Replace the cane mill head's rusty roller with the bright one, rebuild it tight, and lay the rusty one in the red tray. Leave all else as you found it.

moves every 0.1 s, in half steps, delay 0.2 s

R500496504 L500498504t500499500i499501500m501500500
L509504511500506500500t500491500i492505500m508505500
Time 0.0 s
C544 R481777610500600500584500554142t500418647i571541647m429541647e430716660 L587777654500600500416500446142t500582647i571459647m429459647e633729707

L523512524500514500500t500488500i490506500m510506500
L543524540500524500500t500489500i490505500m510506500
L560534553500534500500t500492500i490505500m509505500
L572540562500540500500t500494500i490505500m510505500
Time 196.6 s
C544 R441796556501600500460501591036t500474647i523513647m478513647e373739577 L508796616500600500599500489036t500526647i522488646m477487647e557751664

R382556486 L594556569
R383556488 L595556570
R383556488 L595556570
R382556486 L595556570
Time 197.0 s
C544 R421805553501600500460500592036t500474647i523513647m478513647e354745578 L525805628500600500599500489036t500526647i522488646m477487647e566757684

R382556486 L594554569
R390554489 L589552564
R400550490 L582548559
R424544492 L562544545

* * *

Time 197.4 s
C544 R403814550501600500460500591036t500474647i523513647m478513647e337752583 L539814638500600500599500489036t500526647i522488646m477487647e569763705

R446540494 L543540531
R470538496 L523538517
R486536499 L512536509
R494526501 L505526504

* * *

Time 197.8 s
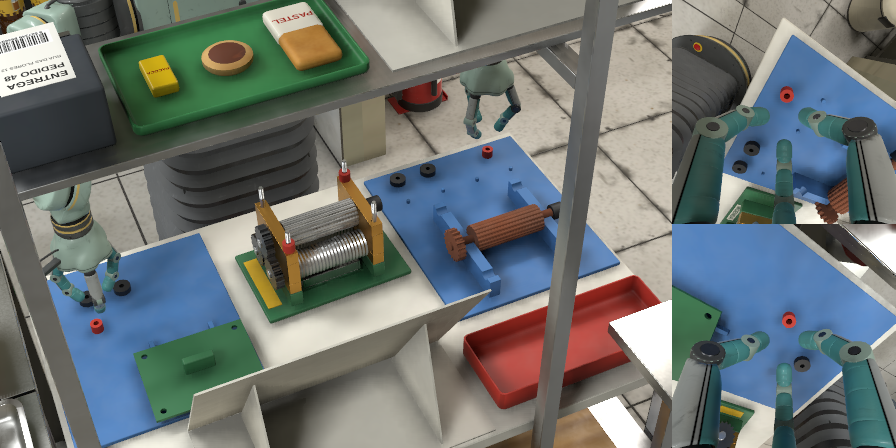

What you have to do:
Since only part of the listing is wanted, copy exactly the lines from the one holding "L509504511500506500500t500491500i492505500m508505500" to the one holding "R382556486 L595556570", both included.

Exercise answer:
L509504511500506500500t500491500i492505500m508505500
Time 0.0 s
C544 R481777610500600500584500554142t500418647i571541647m429541647e430716660 L587777654500600500416500446142t500582647i571459647m429459647e633729707

L523512524500514500500t500488500i490506500m510506500
L543524540500524500500t500489500i490505500m510506500
L560534553500534500500t500492500i490505500m509505500
L572540562500540500500t500494500i490505500m510505500
Time 196.6 s
C544 R441796556501600500460501591036t500474647i523513647m478513647e373739577 L508796616500600500599500489036t500526647i522488646m477487647e557751664

R382556486 L594556569
R383556488 L595556570
R383556488 L595556570
R382556486 L595556570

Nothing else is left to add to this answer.